Карл Поланьи, обозревая во время Второй мировой войны руины цивилизации девятнадцатого века, обратил внимание на необычность и беспрецедентность предпосылок, на которых она была построена, – предпосылок саморегулирующейся мировой рыночной системы. Он утверждал, что отмеченная Адамом Смитом “склонность человека к торгу и обмену” создала стимулы для возникновения “хозяйственной организации, которая и практически, и теоретически исходила из того, что всей экономической деятельностью человечества и чуть ли не всеми его политическими, интеллектуальными и духовными устремлениями управляет именно эта склонность” (Polanyi, 1945, р. 50–51). Однако Поланьи преувеличивал здравый смысл тогдашнего капитализма, так же как Адам Смит преувеличивал ту степень, до которой само по себе стремление людей к экономической прибыли автоматически могло увеличить благосостояние наций.

Точно так же как мы считаем само собой разумеющимся наличие воздуха, которым мы дышим и благодаря которому возможна вся наша деятельность, капитализм считал само собой разумеющейся ту унаследованную от прошлого атмосферу, в которой он существовал. Он обнаружил, как важна была эта атмосфера, только когда она стала исчезать. Другими словами, капитализм процветал, поскольку являлся не только капиталистическим. Максимизация прибыли и ее накопление были необходимыми, однако недостаточными условиями для его успеха. Именно культурная революция последней трети двадцатого века, положившая начало разрушению исторического наследия капитализма, в полной мере обнажила этот факт. Историческая ирония неолиберализма, ставшего модным в 1970–1980‐е годы и смотревшего свысока на рухнувшие коммунистические режимы, заключалась в том, что он победил в тот самый момент, когда перестал внушать прежнее доверие.
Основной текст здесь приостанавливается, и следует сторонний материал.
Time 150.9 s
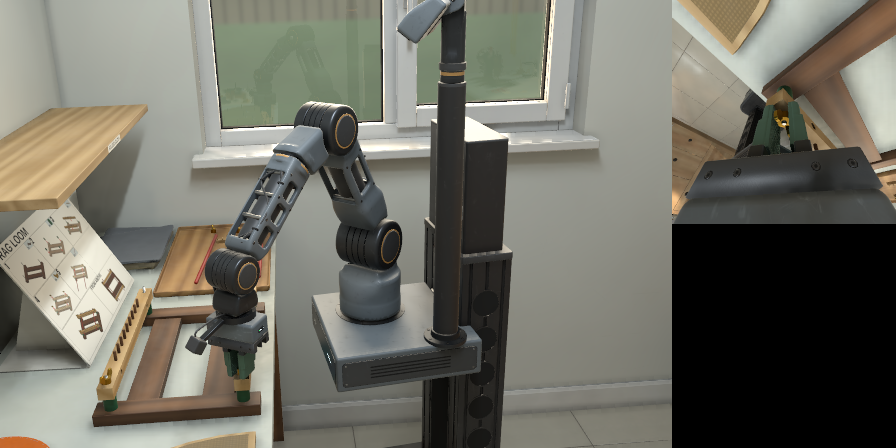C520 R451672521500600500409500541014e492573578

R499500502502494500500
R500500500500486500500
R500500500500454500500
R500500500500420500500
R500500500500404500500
Рынок заявил о своей победе, когда его уязвимость и несовершенство нельзя было больше скрывать.

Наиболее ощутимо культурная революция проявилась в урбанизированных “индустриальных рыночных экономиках” старых центров капиталистического производства. Однако, как мы увидим ниже, небывалые экономические и общественные силы, вырвавшиеся на свободу в конце двадцатого века, изменили также и страны, теперь именуемые “третьим миром”.